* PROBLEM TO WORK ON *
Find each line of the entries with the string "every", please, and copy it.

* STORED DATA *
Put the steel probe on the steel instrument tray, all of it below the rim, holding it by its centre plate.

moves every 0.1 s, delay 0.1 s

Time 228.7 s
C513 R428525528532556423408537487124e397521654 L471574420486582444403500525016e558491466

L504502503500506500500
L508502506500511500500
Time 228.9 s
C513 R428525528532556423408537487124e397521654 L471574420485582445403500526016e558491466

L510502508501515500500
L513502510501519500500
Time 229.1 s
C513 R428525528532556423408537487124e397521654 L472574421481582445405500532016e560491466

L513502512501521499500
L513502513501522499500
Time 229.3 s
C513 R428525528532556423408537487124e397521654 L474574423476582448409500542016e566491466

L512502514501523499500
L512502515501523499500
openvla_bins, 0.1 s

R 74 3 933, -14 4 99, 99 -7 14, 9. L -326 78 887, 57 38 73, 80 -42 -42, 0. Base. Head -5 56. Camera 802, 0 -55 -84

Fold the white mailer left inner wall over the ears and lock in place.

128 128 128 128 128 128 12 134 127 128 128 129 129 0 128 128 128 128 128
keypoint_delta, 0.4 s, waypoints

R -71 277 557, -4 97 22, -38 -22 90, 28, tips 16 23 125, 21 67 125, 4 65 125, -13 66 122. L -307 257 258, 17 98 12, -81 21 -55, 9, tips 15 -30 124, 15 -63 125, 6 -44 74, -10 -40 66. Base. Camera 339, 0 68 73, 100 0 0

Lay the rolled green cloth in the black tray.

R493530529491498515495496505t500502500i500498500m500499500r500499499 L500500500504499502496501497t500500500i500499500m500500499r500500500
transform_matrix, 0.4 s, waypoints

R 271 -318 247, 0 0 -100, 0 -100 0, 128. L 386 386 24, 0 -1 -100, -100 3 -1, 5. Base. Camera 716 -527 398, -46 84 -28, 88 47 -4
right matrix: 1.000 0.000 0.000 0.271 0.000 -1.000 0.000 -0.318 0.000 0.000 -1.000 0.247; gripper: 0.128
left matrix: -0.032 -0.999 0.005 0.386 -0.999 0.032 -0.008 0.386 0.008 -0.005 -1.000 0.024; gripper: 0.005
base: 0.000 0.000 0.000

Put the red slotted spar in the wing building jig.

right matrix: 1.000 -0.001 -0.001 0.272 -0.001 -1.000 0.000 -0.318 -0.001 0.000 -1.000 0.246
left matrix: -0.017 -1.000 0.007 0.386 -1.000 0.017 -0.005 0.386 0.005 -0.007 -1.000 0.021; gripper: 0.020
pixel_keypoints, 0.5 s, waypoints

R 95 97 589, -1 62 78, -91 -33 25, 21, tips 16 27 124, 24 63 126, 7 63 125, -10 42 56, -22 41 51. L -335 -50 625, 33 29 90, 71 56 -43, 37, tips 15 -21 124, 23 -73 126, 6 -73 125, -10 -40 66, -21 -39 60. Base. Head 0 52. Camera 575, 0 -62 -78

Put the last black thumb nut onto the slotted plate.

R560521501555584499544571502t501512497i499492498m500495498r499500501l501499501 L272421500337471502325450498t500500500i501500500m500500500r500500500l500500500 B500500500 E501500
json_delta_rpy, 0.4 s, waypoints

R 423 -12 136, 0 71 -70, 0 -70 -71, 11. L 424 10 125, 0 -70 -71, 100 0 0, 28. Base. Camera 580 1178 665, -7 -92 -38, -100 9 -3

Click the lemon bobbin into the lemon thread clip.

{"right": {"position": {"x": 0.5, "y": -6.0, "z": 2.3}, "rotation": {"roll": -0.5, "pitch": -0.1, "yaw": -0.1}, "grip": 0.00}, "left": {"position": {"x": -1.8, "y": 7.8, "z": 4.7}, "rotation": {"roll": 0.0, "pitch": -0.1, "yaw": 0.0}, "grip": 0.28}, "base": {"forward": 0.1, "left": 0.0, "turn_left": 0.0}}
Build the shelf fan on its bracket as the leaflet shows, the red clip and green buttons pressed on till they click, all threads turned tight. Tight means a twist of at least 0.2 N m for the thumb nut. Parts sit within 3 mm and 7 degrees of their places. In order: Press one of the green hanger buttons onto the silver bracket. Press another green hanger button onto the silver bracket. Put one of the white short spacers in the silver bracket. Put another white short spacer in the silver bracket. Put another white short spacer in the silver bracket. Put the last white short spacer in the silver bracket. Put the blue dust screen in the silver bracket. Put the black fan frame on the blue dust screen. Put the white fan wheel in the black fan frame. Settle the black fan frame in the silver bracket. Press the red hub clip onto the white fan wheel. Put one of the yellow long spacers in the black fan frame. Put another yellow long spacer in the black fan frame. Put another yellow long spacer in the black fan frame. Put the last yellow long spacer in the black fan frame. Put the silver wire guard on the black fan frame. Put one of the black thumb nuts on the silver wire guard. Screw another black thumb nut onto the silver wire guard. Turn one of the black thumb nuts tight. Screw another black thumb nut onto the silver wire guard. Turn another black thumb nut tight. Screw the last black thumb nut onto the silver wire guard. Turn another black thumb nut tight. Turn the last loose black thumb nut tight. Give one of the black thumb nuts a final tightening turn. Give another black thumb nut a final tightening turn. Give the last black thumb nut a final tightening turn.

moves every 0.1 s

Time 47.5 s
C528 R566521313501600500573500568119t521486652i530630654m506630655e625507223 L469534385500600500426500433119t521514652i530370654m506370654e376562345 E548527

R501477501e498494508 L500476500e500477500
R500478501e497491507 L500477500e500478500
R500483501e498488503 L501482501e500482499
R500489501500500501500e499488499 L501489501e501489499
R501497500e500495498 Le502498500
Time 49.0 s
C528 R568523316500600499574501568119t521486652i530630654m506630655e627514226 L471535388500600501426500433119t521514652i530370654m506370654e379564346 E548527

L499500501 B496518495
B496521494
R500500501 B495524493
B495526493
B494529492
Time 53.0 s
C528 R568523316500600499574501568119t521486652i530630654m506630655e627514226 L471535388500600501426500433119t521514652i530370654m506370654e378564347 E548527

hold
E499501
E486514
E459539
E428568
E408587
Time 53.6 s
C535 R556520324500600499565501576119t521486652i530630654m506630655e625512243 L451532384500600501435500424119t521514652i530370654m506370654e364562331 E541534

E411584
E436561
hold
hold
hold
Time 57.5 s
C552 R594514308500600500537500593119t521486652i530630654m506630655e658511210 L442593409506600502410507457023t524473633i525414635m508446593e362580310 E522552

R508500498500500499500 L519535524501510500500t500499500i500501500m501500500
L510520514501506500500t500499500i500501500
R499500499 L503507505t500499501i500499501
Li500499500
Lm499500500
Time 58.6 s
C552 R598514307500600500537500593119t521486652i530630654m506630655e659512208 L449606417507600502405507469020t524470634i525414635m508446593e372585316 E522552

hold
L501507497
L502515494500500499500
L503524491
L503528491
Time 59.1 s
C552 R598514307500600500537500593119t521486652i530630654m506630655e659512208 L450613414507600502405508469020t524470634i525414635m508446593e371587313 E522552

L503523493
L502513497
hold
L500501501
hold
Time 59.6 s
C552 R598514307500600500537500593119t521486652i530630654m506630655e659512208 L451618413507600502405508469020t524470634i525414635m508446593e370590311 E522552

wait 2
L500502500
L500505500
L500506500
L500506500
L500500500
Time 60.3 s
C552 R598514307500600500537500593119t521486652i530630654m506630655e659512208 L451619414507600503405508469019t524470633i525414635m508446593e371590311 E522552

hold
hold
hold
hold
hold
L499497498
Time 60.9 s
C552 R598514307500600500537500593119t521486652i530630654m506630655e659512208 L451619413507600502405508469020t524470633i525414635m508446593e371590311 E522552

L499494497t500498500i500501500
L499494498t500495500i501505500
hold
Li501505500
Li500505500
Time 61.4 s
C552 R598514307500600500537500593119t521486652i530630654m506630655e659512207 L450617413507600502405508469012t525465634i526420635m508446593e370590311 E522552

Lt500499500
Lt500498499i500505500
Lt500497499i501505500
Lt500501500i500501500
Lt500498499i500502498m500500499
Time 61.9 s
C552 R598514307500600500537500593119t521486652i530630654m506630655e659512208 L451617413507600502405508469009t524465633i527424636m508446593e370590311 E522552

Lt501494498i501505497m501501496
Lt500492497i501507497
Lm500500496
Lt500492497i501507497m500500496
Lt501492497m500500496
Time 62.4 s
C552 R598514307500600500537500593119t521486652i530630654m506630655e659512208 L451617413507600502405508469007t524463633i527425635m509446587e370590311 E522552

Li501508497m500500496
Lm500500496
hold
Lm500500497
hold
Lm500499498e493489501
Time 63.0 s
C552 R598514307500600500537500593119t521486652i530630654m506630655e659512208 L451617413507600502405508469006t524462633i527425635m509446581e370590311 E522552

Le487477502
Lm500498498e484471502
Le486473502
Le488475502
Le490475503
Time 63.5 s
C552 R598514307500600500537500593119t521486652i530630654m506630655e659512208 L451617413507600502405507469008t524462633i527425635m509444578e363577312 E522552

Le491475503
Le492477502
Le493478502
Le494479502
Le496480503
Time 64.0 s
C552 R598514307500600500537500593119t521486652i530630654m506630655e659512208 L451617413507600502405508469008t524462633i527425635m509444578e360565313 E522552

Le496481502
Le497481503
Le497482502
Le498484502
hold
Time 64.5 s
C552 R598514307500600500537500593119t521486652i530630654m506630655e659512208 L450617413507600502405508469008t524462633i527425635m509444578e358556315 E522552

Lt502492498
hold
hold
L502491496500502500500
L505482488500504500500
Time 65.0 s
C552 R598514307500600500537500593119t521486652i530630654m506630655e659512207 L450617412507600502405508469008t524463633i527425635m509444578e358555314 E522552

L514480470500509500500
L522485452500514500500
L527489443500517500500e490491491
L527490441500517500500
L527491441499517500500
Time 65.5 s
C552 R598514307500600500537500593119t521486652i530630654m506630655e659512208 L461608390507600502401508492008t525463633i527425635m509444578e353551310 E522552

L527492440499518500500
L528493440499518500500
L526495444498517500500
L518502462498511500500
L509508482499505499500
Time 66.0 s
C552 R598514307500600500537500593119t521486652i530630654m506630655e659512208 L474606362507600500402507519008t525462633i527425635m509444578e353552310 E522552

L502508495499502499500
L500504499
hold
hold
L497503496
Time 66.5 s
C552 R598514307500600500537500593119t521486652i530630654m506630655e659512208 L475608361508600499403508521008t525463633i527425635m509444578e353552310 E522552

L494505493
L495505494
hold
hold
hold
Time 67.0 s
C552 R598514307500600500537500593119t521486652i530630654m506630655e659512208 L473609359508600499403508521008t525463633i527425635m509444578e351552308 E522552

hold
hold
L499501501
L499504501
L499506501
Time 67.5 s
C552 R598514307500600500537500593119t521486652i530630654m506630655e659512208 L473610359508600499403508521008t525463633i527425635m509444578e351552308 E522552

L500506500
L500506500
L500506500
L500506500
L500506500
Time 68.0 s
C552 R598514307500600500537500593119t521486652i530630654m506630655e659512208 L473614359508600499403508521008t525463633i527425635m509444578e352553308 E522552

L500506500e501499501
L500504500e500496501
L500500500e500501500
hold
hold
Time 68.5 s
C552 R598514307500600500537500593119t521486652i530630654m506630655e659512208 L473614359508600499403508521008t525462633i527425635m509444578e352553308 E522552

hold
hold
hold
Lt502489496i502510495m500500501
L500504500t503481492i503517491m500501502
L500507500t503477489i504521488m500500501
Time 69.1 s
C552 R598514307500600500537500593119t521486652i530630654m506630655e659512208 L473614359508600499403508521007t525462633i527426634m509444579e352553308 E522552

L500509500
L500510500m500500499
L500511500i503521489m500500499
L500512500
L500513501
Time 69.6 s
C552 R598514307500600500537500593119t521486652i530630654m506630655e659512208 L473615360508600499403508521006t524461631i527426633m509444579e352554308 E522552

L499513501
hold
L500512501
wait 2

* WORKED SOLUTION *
moves every 0.1 s, delay 0.1 s
moves every 0.1 s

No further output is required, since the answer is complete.